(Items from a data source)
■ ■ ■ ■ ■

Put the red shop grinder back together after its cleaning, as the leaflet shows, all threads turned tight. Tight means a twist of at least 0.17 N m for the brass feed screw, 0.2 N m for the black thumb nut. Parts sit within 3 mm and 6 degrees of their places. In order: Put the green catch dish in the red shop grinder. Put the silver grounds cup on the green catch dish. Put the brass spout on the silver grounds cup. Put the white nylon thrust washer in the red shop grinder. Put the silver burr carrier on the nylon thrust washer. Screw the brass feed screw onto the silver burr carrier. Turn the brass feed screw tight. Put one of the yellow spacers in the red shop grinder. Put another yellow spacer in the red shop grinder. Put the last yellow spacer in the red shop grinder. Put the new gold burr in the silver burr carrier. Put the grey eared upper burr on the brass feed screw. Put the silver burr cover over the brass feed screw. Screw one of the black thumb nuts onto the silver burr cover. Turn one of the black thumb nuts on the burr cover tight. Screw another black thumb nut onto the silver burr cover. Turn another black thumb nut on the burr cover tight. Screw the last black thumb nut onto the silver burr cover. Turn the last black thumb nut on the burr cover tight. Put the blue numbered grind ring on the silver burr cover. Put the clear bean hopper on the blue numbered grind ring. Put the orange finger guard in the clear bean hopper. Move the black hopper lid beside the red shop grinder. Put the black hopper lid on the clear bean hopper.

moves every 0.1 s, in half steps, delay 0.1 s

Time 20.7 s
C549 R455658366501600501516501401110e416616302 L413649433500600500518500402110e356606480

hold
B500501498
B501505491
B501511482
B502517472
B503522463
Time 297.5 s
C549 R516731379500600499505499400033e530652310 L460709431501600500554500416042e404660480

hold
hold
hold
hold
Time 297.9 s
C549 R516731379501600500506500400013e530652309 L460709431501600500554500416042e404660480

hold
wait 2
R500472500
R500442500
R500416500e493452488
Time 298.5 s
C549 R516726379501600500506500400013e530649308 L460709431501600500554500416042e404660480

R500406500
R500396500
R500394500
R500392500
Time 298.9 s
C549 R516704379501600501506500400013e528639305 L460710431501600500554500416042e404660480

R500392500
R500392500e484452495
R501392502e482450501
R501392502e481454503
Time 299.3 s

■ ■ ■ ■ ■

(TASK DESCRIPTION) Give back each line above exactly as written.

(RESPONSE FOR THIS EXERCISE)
Put the red shop grinder back together after its cleaning, as the leaflet shows, all threads turned tight. Tight means a twist of at least 0.17 N m for the brass feed screw, 0.2 N m for the black thumb nut. Parts sit within 3 mm and 6 degrees of their places. In order: Put the green catch dish in the red shop grinder. Put the silver grounds cup on the green catch dish. Put the brass spout on the silver grounds cup. Put the white nylon thrust washer in the red shop grinder. Put the silver burr carrier on the nylon thrust washer. Screw the brass feed screw onto the silver burr carrier. Turn the brass feed screw tight. Put one of the yellow spacers in the red shop grinder. Put another yellow spacer in the red shop grinder. Put the last yellow spacer in the red shop grinder. Put the new gold burr in the silver burr carrier. Put the grey eared upper burr on the brass feed screw. Put the silver burr cover over the brass feed screw. Screw one of the black thumb nuts onto the silver burr cover. Turn one of the black thumb nuts on the burr cover tight. Screw another black thumb nut onto the silver burr cover. Turn another black thumb nut on the burr cover tight. Screw the last black thumb nut onto the silver burr cover. Turn the last black thumb nut on the burr cover tight. Put the blue numbered grind ring on the silver burr cover. Put the clear bean hopper on the blue numbered grind ring. Put the orange finger guard in the clear bean hopper. Move the black hopper lid beside the red shop grinder. Put the black hopper lid on the clear bean hopper.

moves every 0.1 s, in half steps, delay 0.1 s

Time 20.7 s
C549 R455658366501600501516501401110e416616302 L413649433500600500518500402110e356606480

hold
B500501498
B501505491
B501511482
B502517472
B503522463
Time 297.5 s
C549 R516731379500600499505499400033e530652310 L460709431501600500554500416042e404660480

hold
hold
hold
hold
Time 297.9 s
C549 R516731379501600500506500400013e530652309 L460709431501600500554500416042e404660480

hold
wait 2
R500472500
R500442500
R500416500e493452488
Time 298.5 s
C549 R516726379501600500506500400013e530649308 L460709431501600500554500416042e404660480

R500406500
R500396500
R500394500
R500392500
Time 298.9 s
C549 R516704379501600501506500400013e528639305 L460710431501600500554500416042e404660480

R500392500
R500392500e484452495
R501392502e482450501
R501392502e481454503
Time 299.3 s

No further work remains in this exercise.